International law experts say that the long-standing opinion that an arbitrator holds on some kind of dispute may influence his or her judgement in other cases, prompting him or her to make a presumptive decision and affecting the impartiality of arbitration.

Shunji Yanai knows this all too well. He also knows that he can easily create a tribunal biased against China by choosing some arbitrators who are more inclined to ignore sovereignty issues.

Of course, biased arbitrators are not enough. The role of the United States as global policeman was key.

Evidence shows that the United States has long been instigating and manipulating the Philippines to act on a so-called legal front.

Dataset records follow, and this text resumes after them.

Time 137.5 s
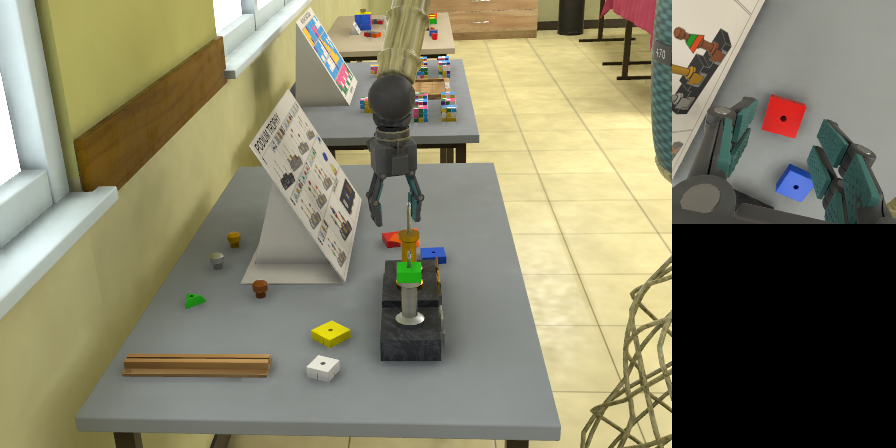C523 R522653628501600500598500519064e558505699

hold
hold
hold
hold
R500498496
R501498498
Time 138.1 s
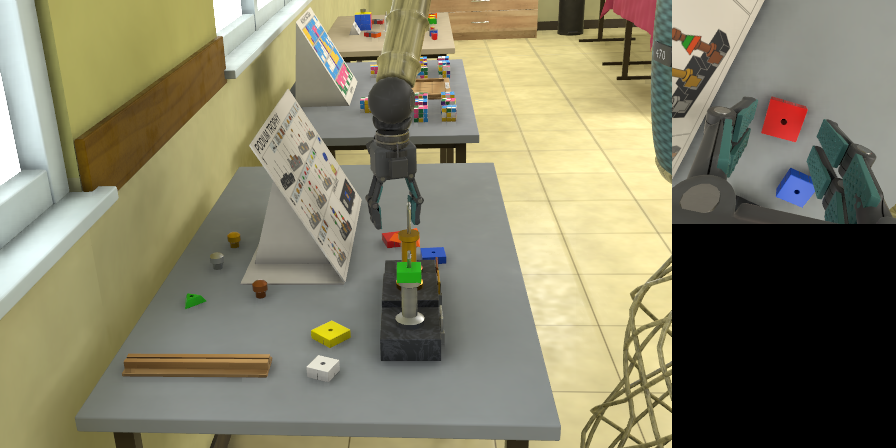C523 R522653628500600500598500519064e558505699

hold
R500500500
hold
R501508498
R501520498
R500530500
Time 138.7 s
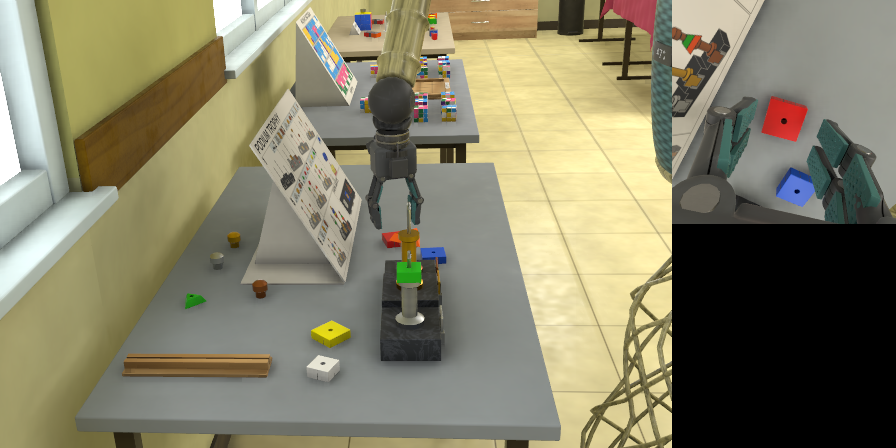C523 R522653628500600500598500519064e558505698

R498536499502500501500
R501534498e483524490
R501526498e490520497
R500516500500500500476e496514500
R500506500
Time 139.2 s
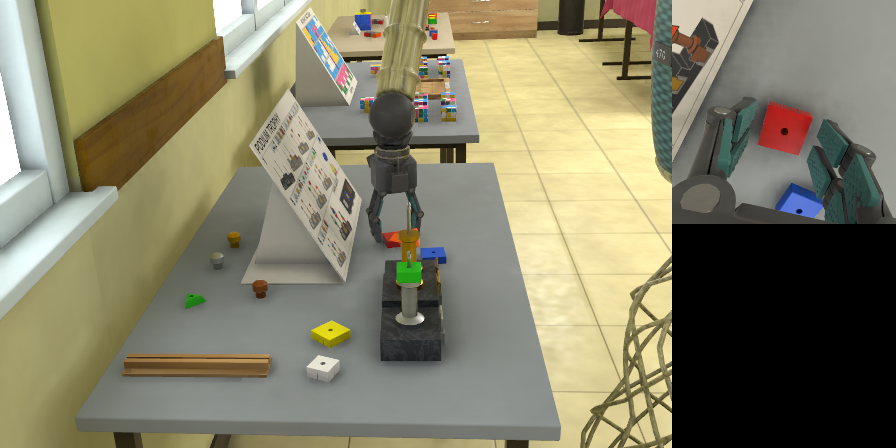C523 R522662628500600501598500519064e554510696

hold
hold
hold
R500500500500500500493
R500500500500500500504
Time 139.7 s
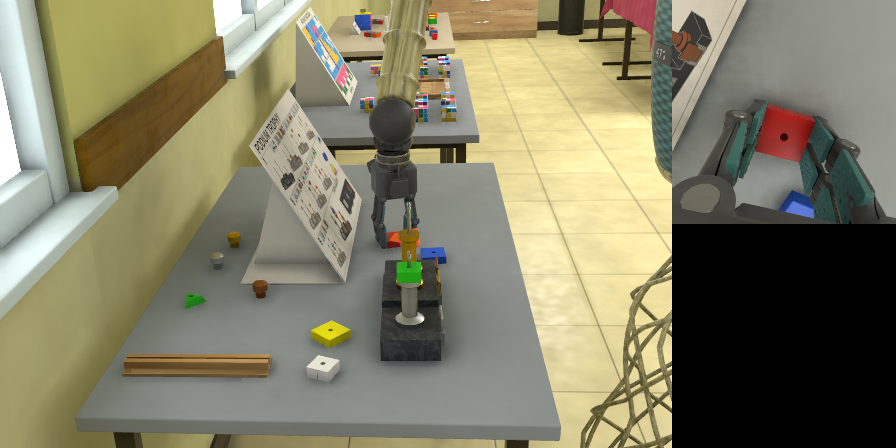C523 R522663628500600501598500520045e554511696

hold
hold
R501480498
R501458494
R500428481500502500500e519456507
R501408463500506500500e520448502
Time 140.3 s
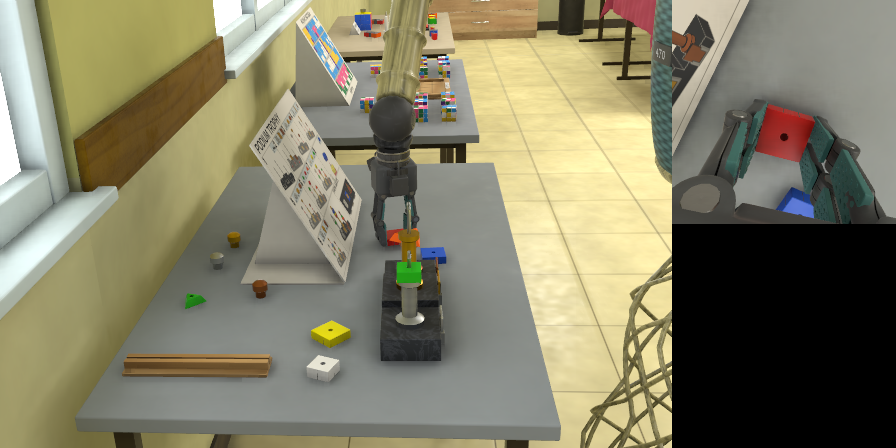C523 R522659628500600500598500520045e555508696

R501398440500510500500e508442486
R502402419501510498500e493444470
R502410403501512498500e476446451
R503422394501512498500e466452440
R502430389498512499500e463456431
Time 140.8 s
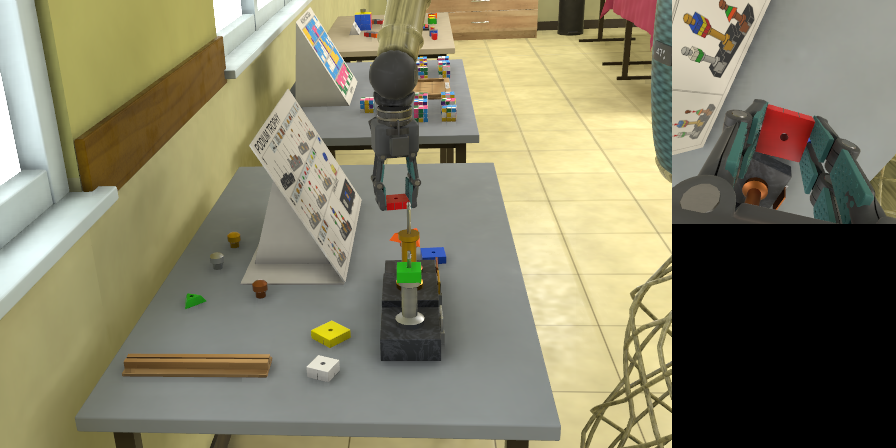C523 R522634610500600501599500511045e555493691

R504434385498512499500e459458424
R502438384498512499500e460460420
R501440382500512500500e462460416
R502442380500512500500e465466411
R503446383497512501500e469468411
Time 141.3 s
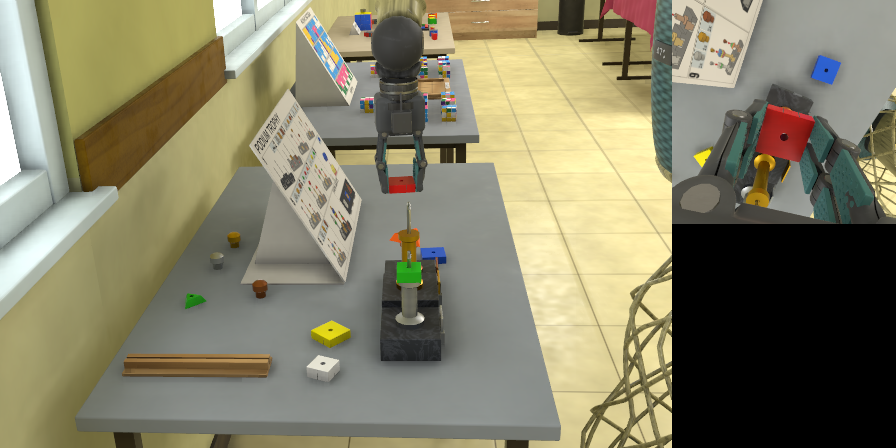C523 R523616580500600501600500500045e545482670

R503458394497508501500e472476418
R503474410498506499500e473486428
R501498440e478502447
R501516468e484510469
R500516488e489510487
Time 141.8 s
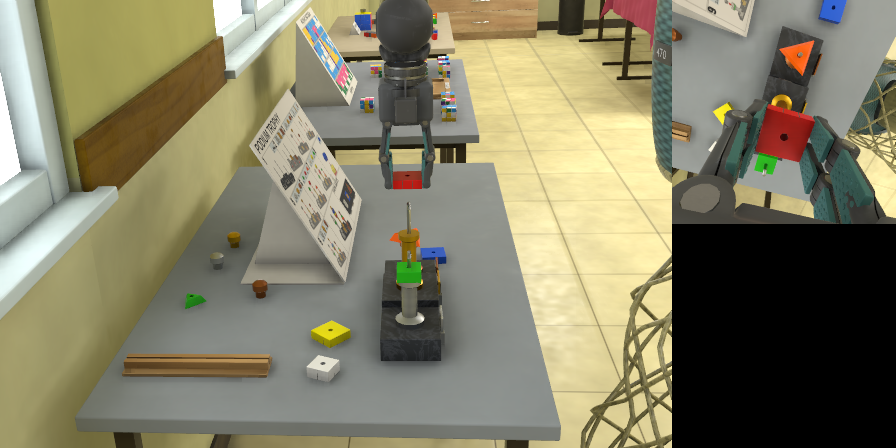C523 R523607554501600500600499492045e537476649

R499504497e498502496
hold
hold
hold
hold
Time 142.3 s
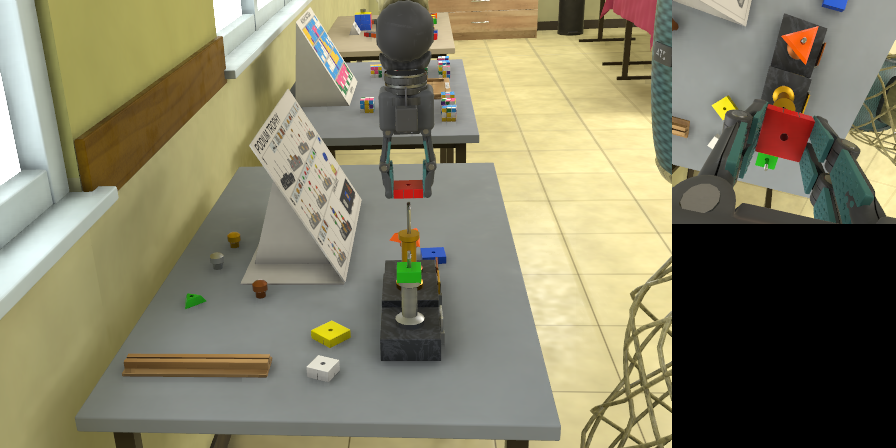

Experts point out that without the careful planning of the Untied States, the Philippines alone would not have been able to file the arbitration case.

The U.S. legal team not only appeared before the ad hoc tribunal, but also took charge of the drafting of the several-thousand page legal document.

But the most important merit of the legal team, said the experts, is its inextricable connection with the tribunal.

U.S. lawyer Bernard Oxman, who represented the Philippines in the arbitration, had previously worked with Shunji on many occasions.

Oxman also has close ties to the U.S. government. He used to be the Assistant Legal Adviser for Oceans, Environment, and Scientific Affairs of the U.S. Department of State from 1968 to 1977.

Oxman was also the vice-president of the U.S. delegation to the third United Nations Conference on the Law of the Sea (UNCLOS III) and one of the coordinators of the English language group of the drafting committees of the Conference. This despite the fact that the United State has yet to join UNCLOS.

Experts point to the fact that the complicated and inextricable connections between the arbitrators and the Japanese and U.S. governments as well as the Philippines have constituted a huge network of political interests, which trampled justice by abusing the international law and order.